Il Caso Spotlight racconta la clamorosa indagine condotta dal team giornalistico Spotlight, appunto, del quotidiano Boston Globe, in cui si denunciavano dei vergognosi casi di abusi su minori perpetrati da oltre 70 preti dell’Arcidiocesi di Boston. Le molestie, insabbiate ripetutamente sia dalla Chiesa, che dalle autorità, che dalla stampa stessa, verranno finalmente alla luce grazie a un gruppo di giornalisti decisi a svelare finalmente la disgustosa verità, soprattutto per impedire che altre vite vengano rovinate da esperienze simili.
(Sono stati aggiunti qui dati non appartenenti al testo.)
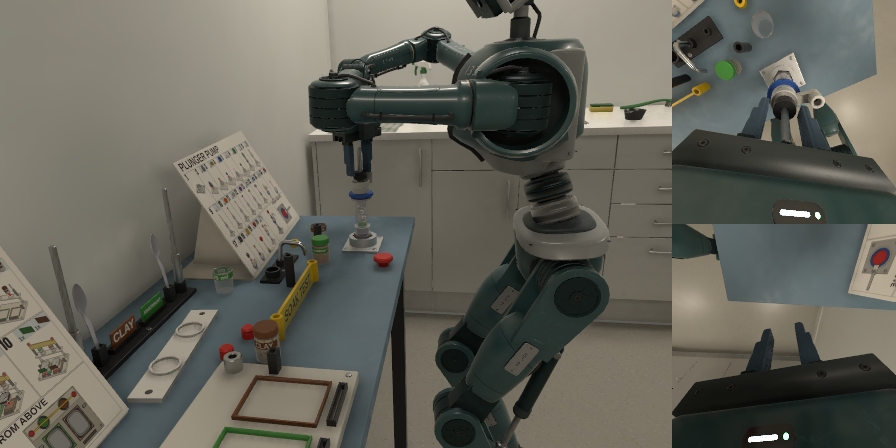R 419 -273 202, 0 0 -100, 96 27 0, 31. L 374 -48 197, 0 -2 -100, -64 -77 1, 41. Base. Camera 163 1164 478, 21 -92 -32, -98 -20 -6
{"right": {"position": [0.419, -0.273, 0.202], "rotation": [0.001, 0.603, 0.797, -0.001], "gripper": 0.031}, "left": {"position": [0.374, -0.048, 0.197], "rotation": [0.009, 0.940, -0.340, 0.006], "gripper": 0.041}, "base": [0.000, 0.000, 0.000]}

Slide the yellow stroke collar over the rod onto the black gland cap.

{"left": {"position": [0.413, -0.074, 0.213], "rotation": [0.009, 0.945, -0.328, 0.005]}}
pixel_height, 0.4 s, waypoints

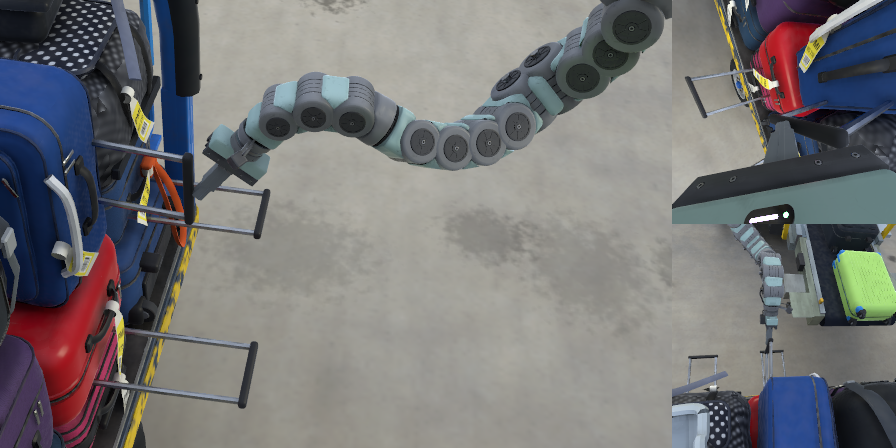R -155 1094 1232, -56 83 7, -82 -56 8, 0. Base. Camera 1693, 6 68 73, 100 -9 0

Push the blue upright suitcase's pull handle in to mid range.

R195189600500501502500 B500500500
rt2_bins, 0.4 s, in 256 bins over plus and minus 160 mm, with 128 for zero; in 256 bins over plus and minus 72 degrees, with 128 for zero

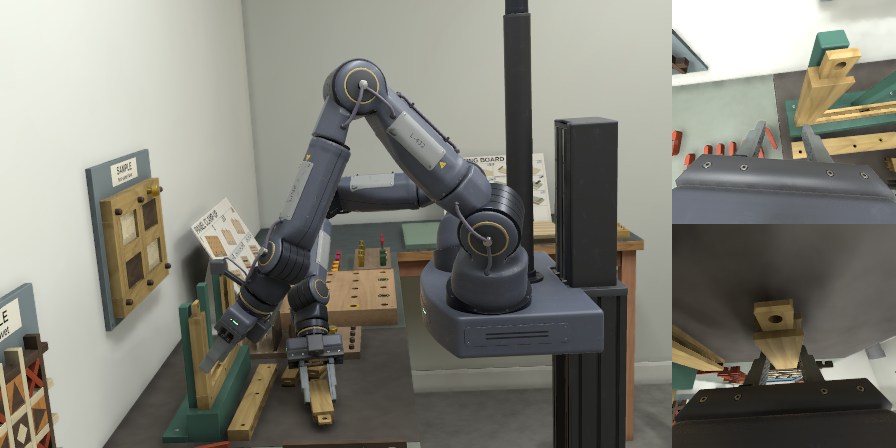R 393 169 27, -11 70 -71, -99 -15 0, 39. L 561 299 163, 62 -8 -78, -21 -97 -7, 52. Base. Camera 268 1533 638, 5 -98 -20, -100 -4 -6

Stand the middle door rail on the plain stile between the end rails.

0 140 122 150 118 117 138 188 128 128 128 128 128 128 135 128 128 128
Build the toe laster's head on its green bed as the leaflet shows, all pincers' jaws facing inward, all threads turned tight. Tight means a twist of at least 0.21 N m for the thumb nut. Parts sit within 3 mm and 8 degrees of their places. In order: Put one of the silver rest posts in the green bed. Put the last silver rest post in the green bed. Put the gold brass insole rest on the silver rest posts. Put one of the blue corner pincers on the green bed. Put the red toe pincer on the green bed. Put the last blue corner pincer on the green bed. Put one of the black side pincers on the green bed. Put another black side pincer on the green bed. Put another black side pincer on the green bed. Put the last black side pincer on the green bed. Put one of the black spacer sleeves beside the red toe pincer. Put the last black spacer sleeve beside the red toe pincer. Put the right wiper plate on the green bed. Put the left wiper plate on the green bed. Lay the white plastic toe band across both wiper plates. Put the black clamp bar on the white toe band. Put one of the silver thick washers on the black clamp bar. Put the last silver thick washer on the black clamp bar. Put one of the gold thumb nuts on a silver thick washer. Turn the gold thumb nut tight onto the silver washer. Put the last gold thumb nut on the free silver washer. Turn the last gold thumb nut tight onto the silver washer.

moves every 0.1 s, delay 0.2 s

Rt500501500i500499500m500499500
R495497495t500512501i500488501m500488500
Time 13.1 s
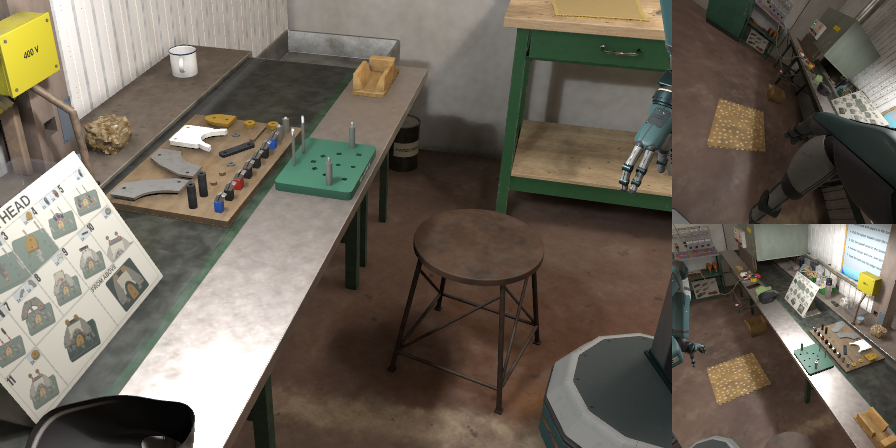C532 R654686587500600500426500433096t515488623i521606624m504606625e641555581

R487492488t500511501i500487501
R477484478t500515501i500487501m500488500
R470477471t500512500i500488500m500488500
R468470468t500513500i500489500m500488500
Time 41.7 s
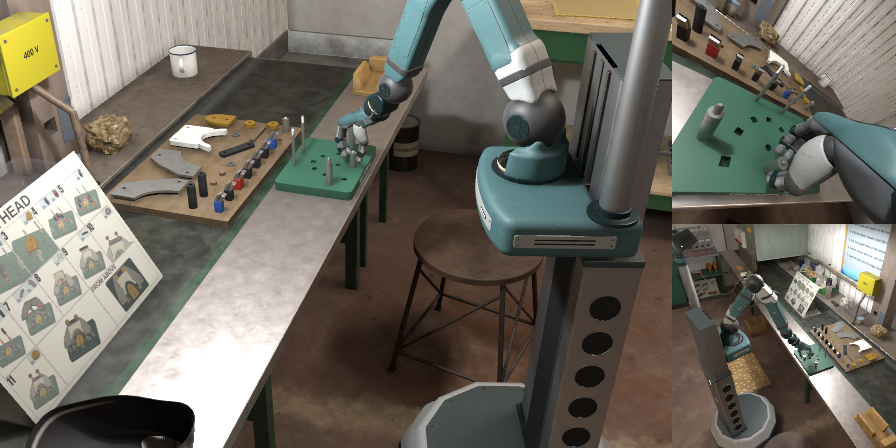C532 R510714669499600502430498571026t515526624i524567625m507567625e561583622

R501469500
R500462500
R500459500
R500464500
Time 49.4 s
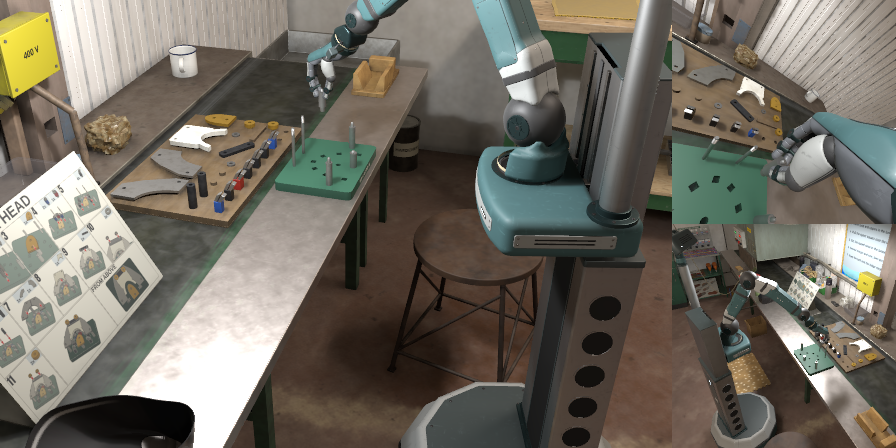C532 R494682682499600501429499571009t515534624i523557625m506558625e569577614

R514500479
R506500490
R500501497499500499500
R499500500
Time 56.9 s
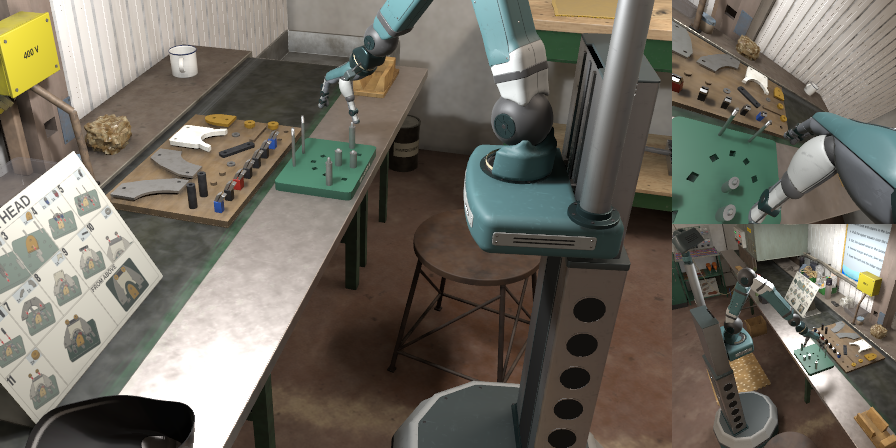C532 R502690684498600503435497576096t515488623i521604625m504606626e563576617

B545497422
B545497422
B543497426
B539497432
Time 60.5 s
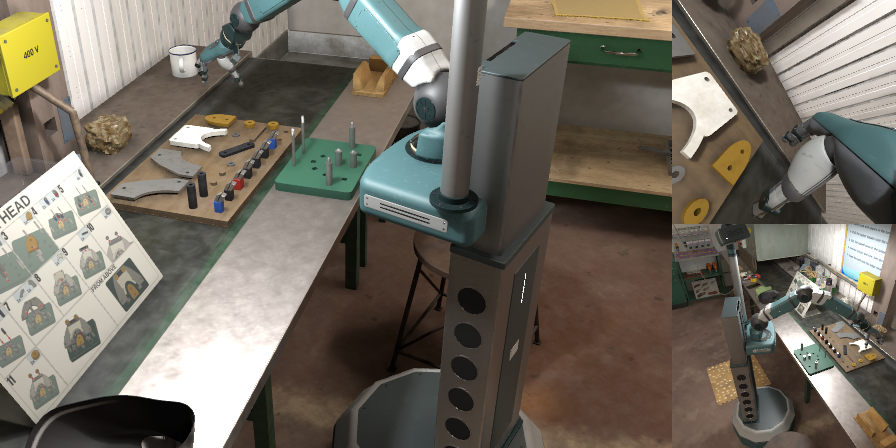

Il regista Thomas McCarthy (The Cobbler) ha avuto un grandissimo pregio nel raccontare questo film: quello di non scadere nel facile sentimentalismo. Quando si parla di temi delicati e “scomodi” come la pedofilia, il razzismo o l’omosessualità, infatti, il pericolo maggiore è proprio quello del mostrare, di rappresentare fisicamente l’atto sotto accusa, nel tentativo di smuovere l’animo dello spettatore in maniera diretta e, concedetecelo, anche un po’ ruffiana. Spotlight invece attua la stessa formula che abbiamo visto nel pessimo La grande scommessa: ci fa vedere l’intera situazione dall’interno ma senza però schierarsi completamente a favore di un qualsivoglia organo citato nella pellicola. Con il dipanarsi della storia, infatti, anche la stessa testata che sta cercando la verità, si scopre colpevole di non aver dato la giusta importanza, anni, prima a testimonianze e segnali inequivocabili di quello che poi sarebbe accaduto. Anche questo film appare quasi come un documentario, uno di quelli interessanti, uno di quelli che ti fanno arrabbiare, perché quelle cose sono successe veramente, succedono veramente e vengono insabbiate veramente. La Chiesa ancora una volta viene attaccata, a tratti quasi demonizzata (gli unici momenti in cui McCarthy si sbilancia un po’ troppo) ma la maggior parte del tempo viene rappresentata come un’autentica azienda, di quelle senza scrupoli, dove i problemi vengono trattati esclusivamente dai legali (la maggior parte delle volte in maniera del tutto privata) e gli scandali legati ad essa devono essere necessariamente nascosti, per evitare di “spaventare” gli investitori (i fedeli ovviamente). E allora il problema della pedofilia assume anche connotati politici, oltre che morali. In tutto questo ci sono dei giornalisti che hanno l’obiettivo di arrivare alla verità, qualsiasi cosa succeda, qualsiasi siano le conseguenze, dirette o indirette che questa avrà sulle loro carriere e le loro vite. A differenza de La grande scommessa, qui il cast (di tutto rispetto: Michael Keaton, Mark Ruffalo, Rachel McAdams, Stanley Tucci, John Slattery) è totalmente al servizio della narrazione, senza mettere in scena inutili manierismi attoriali.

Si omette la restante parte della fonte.